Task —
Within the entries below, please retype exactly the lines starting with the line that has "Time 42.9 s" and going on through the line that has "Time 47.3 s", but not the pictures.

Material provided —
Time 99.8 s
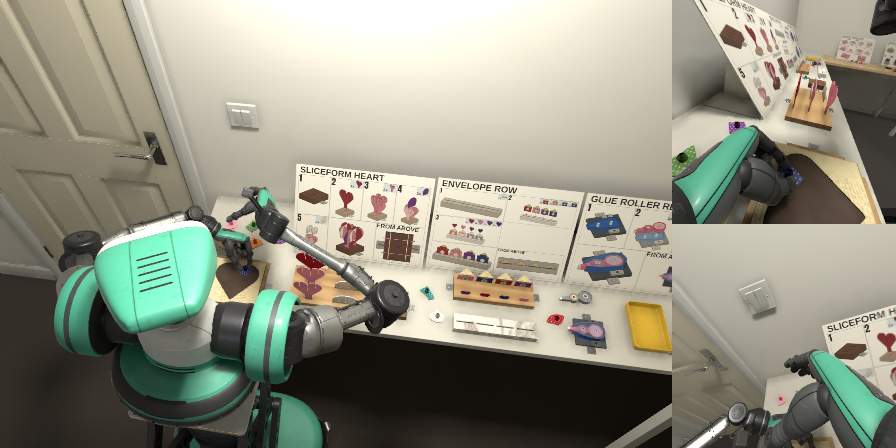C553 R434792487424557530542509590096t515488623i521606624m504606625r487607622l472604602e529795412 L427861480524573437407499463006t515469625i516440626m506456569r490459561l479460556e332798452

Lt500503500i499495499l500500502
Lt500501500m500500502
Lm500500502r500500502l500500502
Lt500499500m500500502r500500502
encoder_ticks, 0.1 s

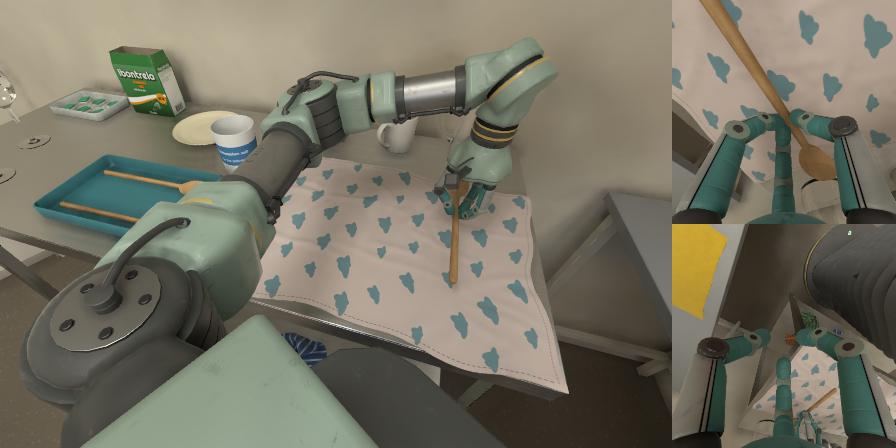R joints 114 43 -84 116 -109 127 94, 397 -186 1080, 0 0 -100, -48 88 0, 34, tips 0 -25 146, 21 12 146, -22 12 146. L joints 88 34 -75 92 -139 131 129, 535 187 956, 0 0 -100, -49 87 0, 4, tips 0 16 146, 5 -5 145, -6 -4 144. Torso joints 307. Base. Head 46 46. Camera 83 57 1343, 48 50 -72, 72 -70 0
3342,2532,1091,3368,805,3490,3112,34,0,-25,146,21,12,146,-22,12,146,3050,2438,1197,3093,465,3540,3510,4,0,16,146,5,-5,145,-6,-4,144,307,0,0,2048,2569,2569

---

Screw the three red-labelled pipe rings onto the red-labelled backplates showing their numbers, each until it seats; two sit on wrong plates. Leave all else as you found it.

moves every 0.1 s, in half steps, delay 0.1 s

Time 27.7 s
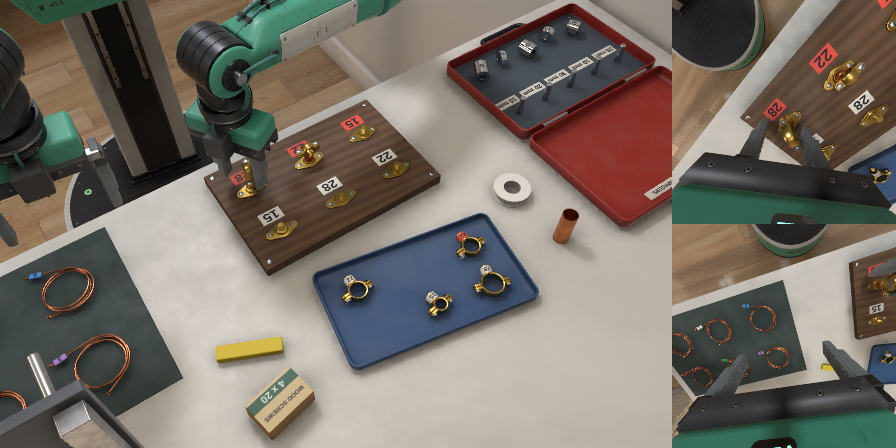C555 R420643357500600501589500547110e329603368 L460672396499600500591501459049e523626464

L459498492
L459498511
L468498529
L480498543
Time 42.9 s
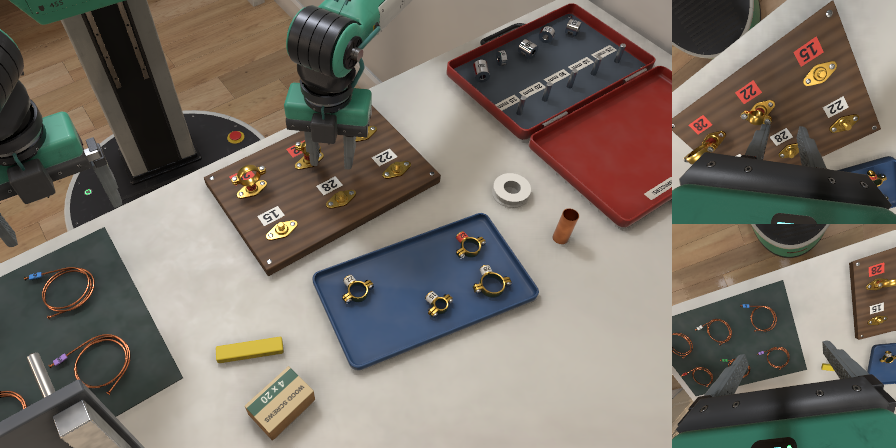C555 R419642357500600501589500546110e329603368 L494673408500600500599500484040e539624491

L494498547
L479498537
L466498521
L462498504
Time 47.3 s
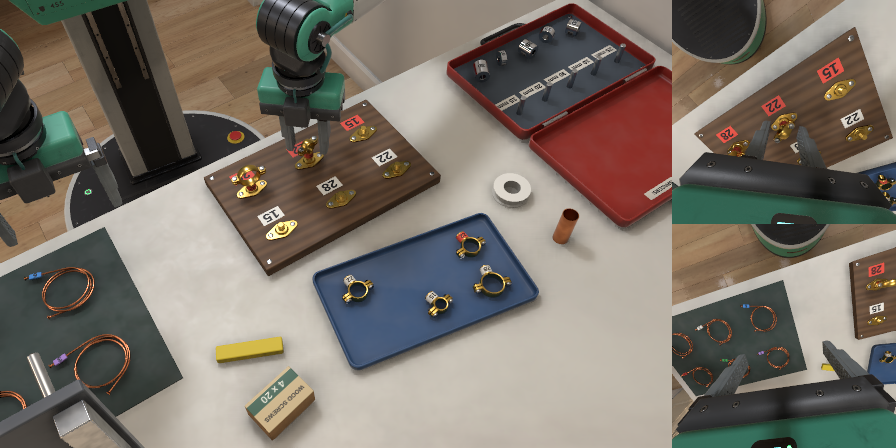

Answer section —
Time 42.9 s
C555 R419642357500600501589500546110e329603368 L494673408500600500599500484040e539624491

L494498547
L479498537
L466498521
L462498504
Time 47.3 s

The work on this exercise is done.